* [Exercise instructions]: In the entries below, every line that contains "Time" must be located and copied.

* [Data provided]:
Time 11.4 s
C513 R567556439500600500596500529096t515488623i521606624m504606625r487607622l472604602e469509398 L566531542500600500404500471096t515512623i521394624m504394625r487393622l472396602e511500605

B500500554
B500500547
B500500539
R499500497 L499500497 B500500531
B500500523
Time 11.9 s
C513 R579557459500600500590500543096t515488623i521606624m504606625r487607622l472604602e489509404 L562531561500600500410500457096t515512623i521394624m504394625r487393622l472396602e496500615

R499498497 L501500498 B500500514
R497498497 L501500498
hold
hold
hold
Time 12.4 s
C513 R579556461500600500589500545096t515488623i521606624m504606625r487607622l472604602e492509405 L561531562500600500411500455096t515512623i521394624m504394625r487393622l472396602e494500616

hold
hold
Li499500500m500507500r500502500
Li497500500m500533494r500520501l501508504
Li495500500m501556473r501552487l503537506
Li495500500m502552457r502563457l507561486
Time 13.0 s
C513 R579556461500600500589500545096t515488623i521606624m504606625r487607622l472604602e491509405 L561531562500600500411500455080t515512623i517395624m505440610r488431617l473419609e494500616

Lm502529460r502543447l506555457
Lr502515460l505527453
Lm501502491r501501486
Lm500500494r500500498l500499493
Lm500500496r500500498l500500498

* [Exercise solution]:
Time 11.4 s
Time 11.9 s
Time 12.4 s
Time 13.0 s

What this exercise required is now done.